Because buses DO NOT simplycross over the painted line on the road, and probably are not allowed without authorization. For the record, I have seen the Transitway blocked at stations with passing lanes because of long dwell times(people trying to cram into a already packed 95/97, instead of waiting for the next bus, and holding up buses behind).
Times like that don't tend to last very long. You may have a small jam at a station but because there is a passing lane it can usually work itself out quick enough. Even downtown buses routinely use the other lanes on Slater and Albert to pass. The reason all those buses were backed up in that picture was a combination of construction on the transitway itself and an accident. If there were no accidents or lane closures, if buses could use the extra lane on Slater and Albert to pass at all times, and there wasn't the bottleneck at Rideau, the system would probably not really see any backups even during rush hour. Of course the only way they can fix it is with a tunnel and at this point in the cities development LRT now makes sense because even a BRT tunnel won't be able to handle the kind of transit growth the city wants.

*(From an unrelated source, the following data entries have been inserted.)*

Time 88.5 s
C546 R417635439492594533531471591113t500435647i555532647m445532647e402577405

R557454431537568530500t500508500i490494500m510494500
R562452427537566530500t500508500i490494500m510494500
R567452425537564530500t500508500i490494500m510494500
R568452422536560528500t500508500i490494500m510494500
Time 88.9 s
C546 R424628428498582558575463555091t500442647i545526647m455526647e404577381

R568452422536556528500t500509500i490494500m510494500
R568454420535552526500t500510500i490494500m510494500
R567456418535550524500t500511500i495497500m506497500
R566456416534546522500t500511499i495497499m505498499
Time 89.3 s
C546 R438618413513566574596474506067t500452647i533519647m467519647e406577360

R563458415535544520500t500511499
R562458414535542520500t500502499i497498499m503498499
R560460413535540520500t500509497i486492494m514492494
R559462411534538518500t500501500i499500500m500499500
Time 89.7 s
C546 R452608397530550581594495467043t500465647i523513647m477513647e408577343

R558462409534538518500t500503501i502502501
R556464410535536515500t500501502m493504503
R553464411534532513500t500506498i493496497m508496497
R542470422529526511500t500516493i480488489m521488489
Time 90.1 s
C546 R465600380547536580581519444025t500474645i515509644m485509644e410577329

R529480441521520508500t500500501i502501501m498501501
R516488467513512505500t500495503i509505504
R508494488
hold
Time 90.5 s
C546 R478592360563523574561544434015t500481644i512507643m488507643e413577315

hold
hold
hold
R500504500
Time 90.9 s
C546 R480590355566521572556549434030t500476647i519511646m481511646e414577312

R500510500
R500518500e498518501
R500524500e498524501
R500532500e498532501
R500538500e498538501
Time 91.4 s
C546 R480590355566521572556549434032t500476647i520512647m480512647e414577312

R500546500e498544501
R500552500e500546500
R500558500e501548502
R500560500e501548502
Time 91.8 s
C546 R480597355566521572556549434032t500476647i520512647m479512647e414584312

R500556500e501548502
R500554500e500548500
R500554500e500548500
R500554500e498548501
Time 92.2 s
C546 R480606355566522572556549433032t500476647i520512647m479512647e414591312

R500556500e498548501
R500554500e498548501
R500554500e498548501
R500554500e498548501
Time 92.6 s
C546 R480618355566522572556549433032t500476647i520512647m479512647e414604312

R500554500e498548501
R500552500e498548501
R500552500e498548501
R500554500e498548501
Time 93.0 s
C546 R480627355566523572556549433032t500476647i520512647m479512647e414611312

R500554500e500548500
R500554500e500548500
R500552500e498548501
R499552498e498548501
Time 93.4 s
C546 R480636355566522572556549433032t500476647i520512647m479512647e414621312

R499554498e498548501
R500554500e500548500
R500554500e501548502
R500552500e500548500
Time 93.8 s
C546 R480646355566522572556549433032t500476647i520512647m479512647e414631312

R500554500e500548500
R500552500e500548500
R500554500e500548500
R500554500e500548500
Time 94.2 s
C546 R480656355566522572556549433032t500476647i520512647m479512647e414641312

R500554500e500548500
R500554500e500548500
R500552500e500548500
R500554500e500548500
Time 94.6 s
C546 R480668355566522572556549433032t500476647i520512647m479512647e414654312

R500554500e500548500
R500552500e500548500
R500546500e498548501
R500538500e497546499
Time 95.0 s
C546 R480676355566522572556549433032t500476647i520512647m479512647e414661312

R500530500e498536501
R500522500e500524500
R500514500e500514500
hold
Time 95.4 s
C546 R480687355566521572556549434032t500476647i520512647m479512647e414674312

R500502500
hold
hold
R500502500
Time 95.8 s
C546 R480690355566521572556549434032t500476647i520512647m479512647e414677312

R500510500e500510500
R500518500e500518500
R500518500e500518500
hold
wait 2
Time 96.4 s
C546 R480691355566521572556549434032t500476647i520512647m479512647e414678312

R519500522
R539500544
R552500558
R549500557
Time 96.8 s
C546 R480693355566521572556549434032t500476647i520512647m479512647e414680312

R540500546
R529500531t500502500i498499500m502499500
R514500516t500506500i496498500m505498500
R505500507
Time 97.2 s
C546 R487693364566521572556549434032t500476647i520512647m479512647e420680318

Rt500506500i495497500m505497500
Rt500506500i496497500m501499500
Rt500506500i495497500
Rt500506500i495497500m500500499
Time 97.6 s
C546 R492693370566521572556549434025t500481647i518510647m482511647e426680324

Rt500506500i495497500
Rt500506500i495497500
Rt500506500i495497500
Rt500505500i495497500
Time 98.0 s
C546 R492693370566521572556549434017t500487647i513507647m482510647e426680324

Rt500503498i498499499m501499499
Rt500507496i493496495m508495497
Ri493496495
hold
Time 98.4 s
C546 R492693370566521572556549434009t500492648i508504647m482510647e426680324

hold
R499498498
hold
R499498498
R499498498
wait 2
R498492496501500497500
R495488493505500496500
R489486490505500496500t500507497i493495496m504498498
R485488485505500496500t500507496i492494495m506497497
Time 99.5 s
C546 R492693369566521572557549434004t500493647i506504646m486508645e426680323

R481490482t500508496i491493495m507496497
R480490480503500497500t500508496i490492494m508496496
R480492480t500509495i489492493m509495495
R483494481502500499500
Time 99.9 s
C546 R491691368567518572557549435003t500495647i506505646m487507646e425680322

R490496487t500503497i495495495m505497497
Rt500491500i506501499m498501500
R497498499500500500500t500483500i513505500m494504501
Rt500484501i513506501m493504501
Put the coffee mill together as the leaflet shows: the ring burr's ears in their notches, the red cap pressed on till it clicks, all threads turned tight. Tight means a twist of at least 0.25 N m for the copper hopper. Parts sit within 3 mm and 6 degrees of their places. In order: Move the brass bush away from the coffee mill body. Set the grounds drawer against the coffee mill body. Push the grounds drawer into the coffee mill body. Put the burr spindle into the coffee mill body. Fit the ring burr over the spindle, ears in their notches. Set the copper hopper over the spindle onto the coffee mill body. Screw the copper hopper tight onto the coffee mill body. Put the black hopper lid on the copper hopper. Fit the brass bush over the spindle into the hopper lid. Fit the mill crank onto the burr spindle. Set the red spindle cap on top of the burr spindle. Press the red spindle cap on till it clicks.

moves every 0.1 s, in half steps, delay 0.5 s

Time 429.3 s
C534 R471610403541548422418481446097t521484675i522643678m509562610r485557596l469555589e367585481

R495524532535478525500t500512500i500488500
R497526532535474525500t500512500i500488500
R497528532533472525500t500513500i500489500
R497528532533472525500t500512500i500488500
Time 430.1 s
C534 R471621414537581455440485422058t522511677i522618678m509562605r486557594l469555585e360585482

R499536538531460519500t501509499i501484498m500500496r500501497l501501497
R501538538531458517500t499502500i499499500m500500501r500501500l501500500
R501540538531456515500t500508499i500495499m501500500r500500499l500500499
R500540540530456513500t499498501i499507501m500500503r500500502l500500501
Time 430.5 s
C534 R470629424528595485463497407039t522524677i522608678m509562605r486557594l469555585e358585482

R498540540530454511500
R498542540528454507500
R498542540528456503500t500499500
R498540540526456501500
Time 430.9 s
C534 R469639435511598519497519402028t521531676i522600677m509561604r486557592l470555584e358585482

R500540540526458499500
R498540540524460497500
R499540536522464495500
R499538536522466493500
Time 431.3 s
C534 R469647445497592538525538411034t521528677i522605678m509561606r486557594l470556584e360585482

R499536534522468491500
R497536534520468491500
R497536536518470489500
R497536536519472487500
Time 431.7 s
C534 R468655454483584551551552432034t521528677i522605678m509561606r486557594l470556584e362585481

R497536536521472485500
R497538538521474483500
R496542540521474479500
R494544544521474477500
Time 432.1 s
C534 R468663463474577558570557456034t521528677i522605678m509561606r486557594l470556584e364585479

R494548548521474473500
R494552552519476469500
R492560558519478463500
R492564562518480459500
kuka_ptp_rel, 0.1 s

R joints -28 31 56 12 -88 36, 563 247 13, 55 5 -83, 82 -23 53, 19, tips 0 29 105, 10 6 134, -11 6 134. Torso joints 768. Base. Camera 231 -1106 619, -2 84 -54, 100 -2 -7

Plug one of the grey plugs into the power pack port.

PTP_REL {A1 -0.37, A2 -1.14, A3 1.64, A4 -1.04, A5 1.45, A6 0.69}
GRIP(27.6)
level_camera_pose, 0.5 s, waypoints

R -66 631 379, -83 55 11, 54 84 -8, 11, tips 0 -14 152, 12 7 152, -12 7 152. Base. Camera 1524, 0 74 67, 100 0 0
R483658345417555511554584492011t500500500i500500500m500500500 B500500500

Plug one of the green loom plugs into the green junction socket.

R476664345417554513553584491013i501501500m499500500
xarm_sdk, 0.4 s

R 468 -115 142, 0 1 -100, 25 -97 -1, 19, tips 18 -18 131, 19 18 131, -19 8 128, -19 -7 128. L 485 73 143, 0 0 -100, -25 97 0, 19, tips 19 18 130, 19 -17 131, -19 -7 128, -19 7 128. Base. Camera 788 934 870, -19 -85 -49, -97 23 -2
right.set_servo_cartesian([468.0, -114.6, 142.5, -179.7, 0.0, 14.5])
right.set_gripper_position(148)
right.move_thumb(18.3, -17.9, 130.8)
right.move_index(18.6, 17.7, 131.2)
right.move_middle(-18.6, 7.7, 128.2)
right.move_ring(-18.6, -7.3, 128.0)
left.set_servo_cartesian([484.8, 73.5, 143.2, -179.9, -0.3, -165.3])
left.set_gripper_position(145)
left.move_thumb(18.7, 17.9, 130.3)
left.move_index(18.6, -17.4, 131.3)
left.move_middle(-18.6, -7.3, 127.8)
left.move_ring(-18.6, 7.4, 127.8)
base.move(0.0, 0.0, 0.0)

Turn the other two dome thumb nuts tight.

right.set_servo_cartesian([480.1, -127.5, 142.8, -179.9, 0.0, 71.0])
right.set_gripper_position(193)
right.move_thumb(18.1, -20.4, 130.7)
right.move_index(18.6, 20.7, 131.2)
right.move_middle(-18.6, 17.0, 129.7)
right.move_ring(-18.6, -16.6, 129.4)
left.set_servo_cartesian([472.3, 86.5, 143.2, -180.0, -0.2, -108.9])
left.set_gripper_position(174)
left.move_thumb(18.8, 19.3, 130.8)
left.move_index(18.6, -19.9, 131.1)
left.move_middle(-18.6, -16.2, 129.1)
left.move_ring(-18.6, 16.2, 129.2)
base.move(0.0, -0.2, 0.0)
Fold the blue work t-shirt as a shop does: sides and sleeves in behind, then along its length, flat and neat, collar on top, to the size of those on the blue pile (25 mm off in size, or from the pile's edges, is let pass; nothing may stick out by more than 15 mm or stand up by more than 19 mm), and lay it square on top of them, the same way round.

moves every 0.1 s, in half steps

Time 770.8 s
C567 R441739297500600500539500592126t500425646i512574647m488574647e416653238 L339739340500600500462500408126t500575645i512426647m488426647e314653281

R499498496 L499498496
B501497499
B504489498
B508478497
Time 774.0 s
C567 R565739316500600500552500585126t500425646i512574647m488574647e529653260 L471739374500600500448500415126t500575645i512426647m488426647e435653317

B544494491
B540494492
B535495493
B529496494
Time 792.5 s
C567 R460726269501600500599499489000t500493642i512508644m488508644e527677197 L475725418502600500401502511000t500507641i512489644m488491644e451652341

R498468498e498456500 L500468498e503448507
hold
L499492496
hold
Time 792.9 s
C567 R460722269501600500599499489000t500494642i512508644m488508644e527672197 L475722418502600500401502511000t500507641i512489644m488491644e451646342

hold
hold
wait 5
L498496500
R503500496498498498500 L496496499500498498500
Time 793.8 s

BRT is failing in Ottawa only because it is so successful. I cannot wait for LRT. This project is very exciting and once construction begins I will probably spend some free days wandering around the city just seeing what sort of development is being made on the project (when work becomes visible). But, Canadian cities have had 50 years of growth that was centred around the car. BRT is one way you can provide fast, reliable transit to less dense areas by making incremental, reasonably priced investments. Canadian cities are growing in a different manner than they used to and maybe in 20 years time more and more suburbs will be designed or developed enough to support LRT. Right now, you have to serve what exists though. Ottawa needed, and still needs BRT, in order to have developed the transit ridership it has, and to create the demand to now justify a high capacity LRT system.
, the City is planning to convert the O-train to LRT,and run it to Riverside South. Which is outside the Greenbelt last time I checked. Extend the LRT to Barrhaven, along the future southwest Transitway and give Barrhaven a reason to densify.
The main reason it is going to Riverside is that it is relatively easy and cheap to do so. If the line is not going to be used for freight or heavy rail, then LRT makes complete sense. I think the total cost to electrify, double track, add a few more stations, and send the existing O-Train line into Riverside and the airport is about $700 million. It also serves a lot of communities, and Carelton. Even in its current incarnation the inner city communities are seeing huge benefits from it. Compare that with an extension from Baseline to Barrhaven. Yes you are connecting Barrhaven to downtown, which is a good thing, but there isn't a lot of high density communities, or schools, or important nodes (like an airport) in between. Not to mention that it would have to create a BRT/LRT right of way with grade separations where it currently uses Woodroffe (because there is no free land to build it easily). For what it would cost (which would likely be just as much as the whole N-S LRT line) and the benefits you get from it, it is just not worth it.
And yes you can extend the N-S line at Riverside but the routing would be rather convoluted and still expensive once you add bridges, grade separations, etc, etc. It also would not provide a route as direct and fast as a Woodroffe LRT would.